First things first...I have the Larry Willis die....excellent tool. But, I only use it when I NEED to.
Second....What you need to know about FL sizing is this...as you run the brass into the die...to where it starts to squeeze the brass, but not yet bump the sholder...the brass GROWS in length a little. If you never get the sholder to the bump stage in the sizing process, you will have brass that is tight. Most of the problems I see stems from not getting to the sholder bump part of the prcess ... even with the die turned all the way down to the shellholder.
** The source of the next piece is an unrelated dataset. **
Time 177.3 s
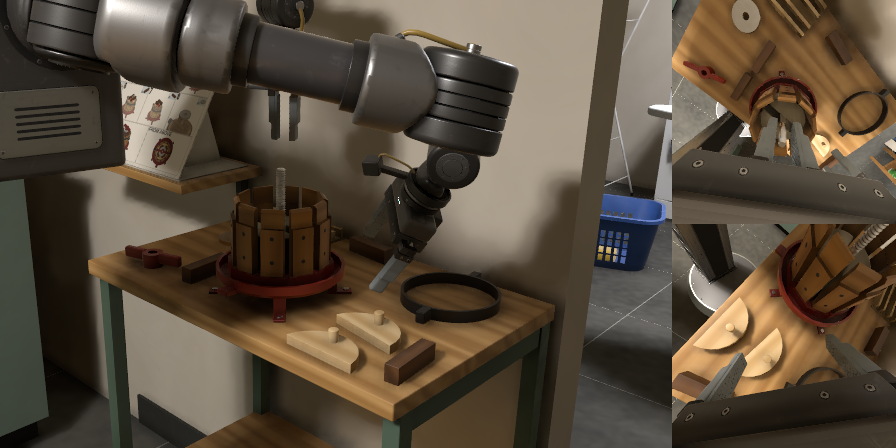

My process. First, dissasemble your bolt and insert the bare bolt back into your gun. Now, when you push your bolt ahead, it will litteraly fall closed with gravity when empty. Now you can feel the contact between boltface and the brass.
Next, grab a bunch of fired casses, back your die out about a turn and run one lubed case through the die. Clean it up, and insert it into the gun. If the bolt won't close, or is stiff, set that brass aside, grab another piece, lube it up, turn the die in a 1/4 turn and size another case. Clean and run it into your chamber. Repeat untill the bolt will litterally fall 1/2 way down, and you need to just lightly touch the bolt to close it. Perfect. Never use the same piece of brass twice...start with a fresh piece of brass.
Now, if your brass is still to long after you have bottomed out the die on the shellholder, then you need to take your die to a machine shop, have them turn .020 off of the die, which should allow you to get to the "sholder bump" part of the process. It,s a 5 min job. Or they can take some off of your shell holder. Either way is fine. I have seen this problem a bunch, and it is a simple fix.
Now, repete the process!!
When you find that perfect setting, lock that die tight and never change it...it will be perfect for that barrel forever. I have more than one gun or barrel in the same caliber, I simply buy another die for that gun (uless it was chambered with the same die by a top smith).
You can always check your work with some scotch tape...just put one layer on the brass where the brass contacts the bolt face...trim it real good and insert the brass.....you should feel a noticeable difference in what it takes to close the bolt. Scotch tape is about .001 - .0015 inches thick.
You are now headspacing off of the sholder, not the belt.